Als ironische Pathosformel ist die Bomberjacke Panzer und Versprechen zugleich: „The bomber will always get through“, wusste 1932 schon der englische Luftkriegsexperte Stanley Baldwin. Das Zitat stammt aus genau jener Zeit, die der Kulturwissenschaftler Helmut Lethen in seinen Verhaltenslehren der Kälte untersucht hat. Zwischen den beiden Weltkriegen und nach dem Zusammenbruch des wilhelminischen Kaiserreiches entsteht die Kunstfigur der kalten persona. Mit diesem Typus sind Verhaltensweisen verbunden, die die sozialen Instabilitäten einer krisenhaften Übergangszeit immunisierend ausgleichen sollten. Durch die Disziplinierung der Affekte, durch Manipulation und Verstellung gelingt eine „Panzerung des Ichs“, die dazu dient, Welt auf Distanz zu halten. Die Bomberfrau ruft einen solchen Typus auf – als zivile „Uniform“ stiftet die Bomberjacke schließlich Zugehörigkeit zu einer Gruppierung – zum Typen wird sie dadurch trotzdem nicht.

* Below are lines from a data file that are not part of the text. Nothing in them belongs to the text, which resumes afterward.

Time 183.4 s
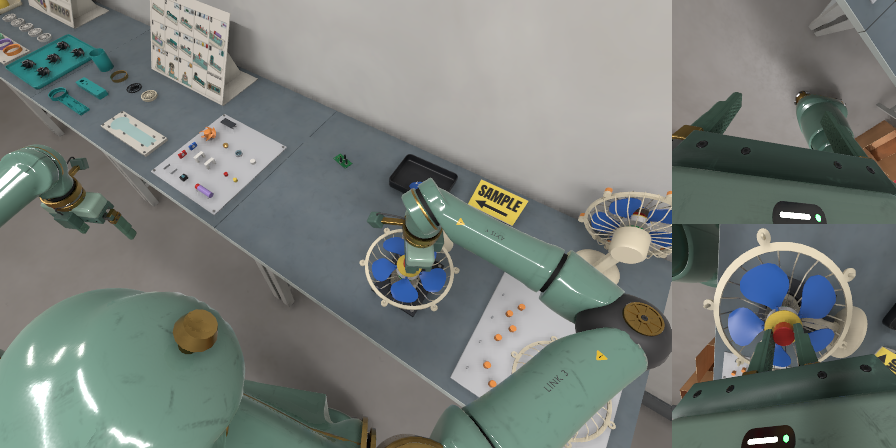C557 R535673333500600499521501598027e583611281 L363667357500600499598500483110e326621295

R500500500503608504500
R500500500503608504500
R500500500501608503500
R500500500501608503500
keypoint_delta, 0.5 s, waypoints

Im Musikvideo zu Down to life trägt die schwedische Sängerin Elliphant eine übergroße schwarze Bomberjacke zu kurzem Rock und reitet, flankiert von zwei Bombergirls in Leopardenleggins, auf Pferden durch eine kristalline Eislandschaft. Sie wirken wie neue Amazonen, gepanzert in einer Neuauflage jener „erznen Rüstung“ der Penthesilea in Kleists Trauerspiel. „Was wollen diese Amazonen uns?“ fragt der dort ratlose Antilochus im ersten Auftritt. Keiner weiß es.

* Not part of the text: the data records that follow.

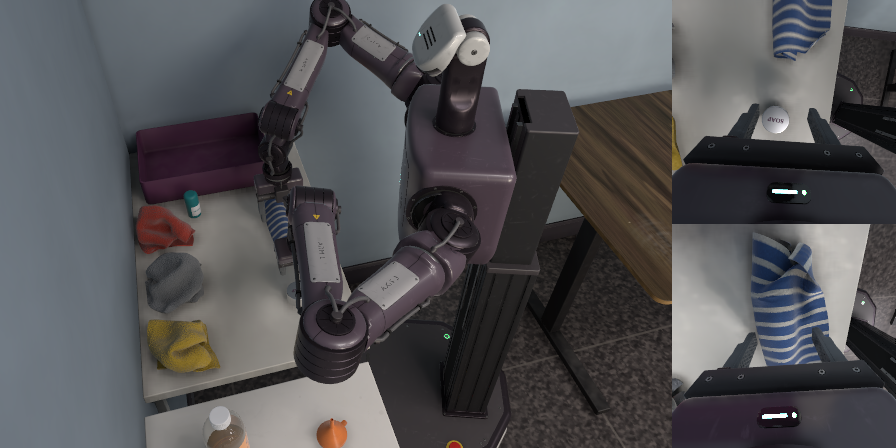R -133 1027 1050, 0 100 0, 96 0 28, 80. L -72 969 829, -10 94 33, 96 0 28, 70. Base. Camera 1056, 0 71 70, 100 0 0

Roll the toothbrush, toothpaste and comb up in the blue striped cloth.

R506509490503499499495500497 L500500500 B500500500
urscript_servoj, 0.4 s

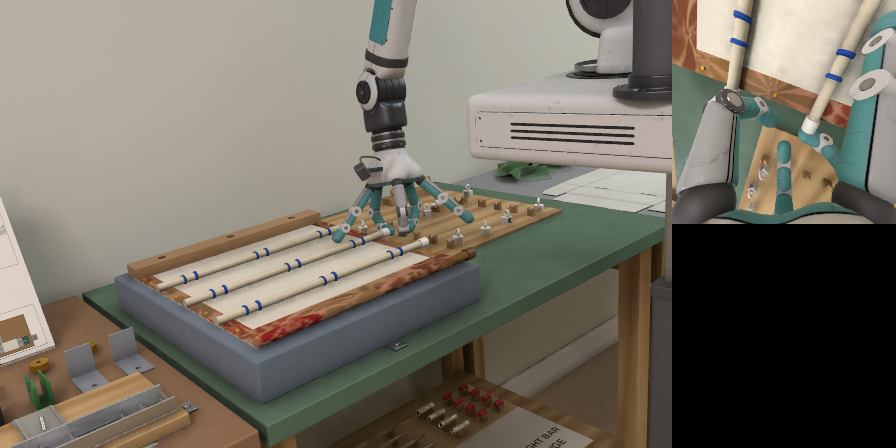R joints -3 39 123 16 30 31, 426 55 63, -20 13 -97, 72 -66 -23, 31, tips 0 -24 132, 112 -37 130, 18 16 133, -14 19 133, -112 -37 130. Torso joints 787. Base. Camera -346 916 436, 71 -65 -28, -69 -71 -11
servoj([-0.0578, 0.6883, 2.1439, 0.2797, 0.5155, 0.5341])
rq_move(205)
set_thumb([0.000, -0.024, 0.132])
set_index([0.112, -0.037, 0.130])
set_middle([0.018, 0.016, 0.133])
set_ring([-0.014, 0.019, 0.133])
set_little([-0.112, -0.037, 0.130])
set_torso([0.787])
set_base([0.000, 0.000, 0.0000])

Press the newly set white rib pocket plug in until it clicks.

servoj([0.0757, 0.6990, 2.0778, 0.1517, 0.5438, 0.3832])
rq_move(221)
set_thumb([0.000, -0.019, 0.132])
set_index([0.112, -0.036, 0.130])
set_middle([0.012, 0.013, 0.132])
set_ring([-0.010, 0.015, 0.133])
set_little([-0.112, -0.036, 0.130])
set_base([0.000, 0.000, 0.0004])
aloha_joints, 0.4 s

Die Bomberfrau trägt ihr Nylon nicht mehr an den Beinen. Das dekorfrei und martialisch Militärische der Bomberjacke macht sie zur stolzen Kämpferin. Vor Gefahr schützend, sich Blicken entziehend, provoziert sie diese doch zugleich. Die Wärme, die die Bomberjacke birgt, strahlt als kalte Unberührbarkeit nach außen. „Du ganzer Schreckenspomp des Kriegs, dich ruf ich, vernichtender, entsetzlicher, herbei!“ Für welchen Krieg auch immer, für Berlin-Mitte reicht es allemal.


1 Kommentare

  1. Doktor sagt:

    die Bomberjacken waren ja schon mal Anfang der Neunziger in, ist im Text kurz erwähnt.
    Sie wurden aber damals nicht nur in der Provinz oder von Schlägern und Neonazis getragen sondern auch von Hipstern. Das war also provokativer und auch bescheuerter also jetzt und genau dieser Unterschied macht das Hipstertum der 90er cool und das jetzige so langweilig.